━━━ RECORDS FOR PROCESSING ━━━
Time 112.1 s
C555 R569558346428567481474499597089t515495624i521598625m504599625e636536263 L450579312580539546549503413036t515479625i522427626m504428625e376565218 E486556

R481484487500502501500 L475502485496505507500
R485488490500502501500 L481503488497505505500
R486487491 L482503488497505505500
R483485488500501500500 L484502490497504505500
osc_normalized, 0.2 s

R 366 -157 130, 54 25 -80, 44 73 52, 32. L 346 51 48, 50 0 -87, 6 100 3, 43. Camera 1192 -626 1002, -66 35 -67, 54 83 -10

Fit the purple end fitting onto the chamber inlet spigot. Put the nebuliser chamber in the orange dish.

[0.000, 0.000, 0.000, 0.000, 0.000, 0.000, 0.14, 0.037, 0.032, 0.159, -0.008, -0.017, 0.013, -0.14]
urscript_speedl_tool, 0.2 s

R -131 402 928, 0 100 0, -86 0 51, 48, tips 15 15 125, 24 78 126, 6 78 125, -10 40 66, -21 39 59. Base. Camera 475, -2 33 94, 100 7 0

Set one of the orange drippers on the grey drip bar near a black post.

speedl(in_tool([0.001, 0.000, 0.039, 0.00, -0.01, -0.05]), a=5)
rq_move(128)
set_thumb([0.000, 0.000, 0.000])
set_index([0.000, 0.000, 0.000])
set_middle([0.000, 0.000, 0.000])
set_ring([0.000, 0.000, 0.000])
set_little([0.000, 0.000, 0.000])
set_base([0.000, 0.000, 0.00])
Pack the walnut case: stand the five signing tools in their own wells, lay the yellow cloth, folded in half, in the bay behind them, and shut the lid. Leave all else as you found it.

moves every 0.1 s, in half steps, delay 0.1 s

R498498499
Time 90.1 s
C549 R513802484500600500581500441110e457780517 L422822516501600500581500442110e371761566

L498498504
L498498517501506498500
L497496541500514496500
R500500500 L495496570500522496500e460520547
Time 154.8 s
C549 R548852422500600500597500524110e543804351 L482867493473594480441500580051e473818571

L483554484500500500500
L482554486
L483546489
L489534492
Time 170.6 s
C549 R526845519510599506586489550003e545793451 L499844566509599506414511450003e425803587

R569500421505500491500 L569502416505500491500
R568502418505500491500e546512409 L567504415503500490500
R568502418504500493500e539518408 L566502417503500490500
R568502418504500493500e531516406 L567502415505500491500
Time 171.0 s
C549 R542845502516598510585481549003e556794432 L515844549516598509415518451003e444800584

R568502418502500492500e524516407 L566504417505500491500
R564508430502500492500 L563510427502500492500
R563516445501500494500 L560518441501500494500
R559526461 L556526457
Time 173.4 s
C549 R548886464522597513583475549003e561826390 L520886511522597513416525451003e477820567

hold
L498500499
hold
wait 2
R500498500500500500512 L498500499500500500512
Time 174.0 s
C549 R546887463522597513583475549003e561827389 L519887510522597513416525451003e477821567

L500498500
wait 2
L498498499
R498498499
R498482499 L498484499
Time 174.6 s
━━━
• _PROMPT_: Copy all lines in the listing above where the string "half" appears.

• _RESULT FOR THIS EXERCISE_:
Pack the walnut case: stand the five signing tools in their own wells, lay the yellow cloth, folded in half, in the bay behind them, and shut the lid. Leave all else as you found it.
moves every 0.1 s, in half steps, delay 0.1 s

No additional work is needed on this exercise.